Слепень - Вадим Сухачевский 16 стр.


– Да, вижу благородство ясновельможного пана председателя, – изрек наконец король и сразу приступил к делу: – Я имею известие от многочтимых Луки и Фомы, что должен оказать вам некие услуги. Для меня большая честь, что вы обратились именно ко мне.
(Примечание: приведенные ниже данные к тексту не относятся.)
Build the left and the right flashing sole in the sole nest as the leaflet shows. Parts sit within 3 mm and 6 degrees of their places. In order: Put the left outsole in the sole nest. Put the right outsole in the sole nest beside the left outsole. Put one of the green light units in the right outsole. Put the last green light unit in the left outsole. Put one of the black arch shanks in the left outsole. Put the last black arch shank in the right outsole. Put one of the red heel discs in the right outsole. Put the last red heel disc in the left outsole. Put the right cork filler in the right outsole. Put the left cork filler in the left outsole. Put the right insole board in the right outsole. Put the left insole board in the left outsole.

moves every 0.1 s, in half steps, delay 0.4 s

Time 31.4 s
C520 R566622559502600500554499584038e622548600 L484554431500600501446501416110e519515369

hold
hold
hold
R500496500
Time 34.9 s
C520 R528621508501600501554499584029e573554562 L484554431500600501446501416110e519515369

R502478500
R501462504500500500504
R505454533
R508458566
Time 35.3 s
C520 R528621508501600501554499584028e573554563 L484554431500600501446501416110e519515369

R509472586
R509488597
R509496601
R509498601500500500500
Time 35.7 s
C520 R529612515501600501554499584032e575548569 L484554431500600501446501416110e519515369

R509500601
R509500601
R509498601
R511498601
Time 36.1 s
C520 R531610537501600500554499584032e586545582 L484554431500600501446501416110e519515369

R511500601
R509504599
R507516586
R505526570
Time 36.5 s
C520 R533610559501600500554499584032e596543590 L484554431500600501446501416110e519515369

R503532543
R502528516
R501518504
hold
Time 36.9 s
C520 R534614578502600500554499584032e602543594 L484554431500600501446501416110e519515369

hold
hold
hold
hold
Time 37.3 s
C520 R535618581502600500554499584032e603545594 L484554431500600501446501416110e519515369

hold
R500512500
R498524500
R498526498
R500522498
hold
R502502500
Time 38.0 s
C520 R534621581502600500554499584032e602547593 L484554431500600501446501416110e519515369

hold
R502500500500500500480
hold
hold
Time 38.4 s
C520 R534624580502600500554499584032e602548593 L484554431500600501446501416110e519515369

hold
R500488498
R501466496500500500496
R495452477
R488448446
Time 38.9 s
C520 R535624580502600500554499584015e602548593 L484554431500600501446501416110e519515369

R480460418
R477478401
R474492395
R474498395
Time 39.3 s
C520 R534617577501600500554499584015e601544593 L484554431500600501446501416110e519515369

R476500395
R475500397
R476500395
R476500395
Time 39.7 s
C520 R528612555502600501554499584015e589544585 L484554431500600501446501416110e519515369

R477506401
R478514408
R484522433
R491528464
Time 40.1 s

Итак?..

– Вы можете послать телеграмму из Стокгольма?

– Гм… – задумался король. – Для нас, как вы, наверно, знаете, нет ничего невозможного, нищие – даже в условиях войны существа в некоторой степени экстерриториальные, воюющие стороны не обращают на них особого внимания. Вполне возможно и в Стокгольм отправить кого-нибудь из моих многострадальных подданных… Но, как вы должны понимать, это потребует…

– Да, да, разумеется. – Юрий протянул ему пригоршню монет, где были империалы, полуимпериалы, царские червонцы и пятирублевки.

Некоторые из «шляхтичей» чуть не упали в обморок.

Васильцев вместе с монетами подал и текст телеграммы. Король пробежал его глазами, и вдруг на его лице появилась гримаса недовольства.

– «Рувимчик», «обрезание», «тетя Сара»… – проговорил он. – Извините, пан председатель, но для короля это уж слишком. Коллеги не поймут, засмеют. В конце концов, ыш абарак бузык.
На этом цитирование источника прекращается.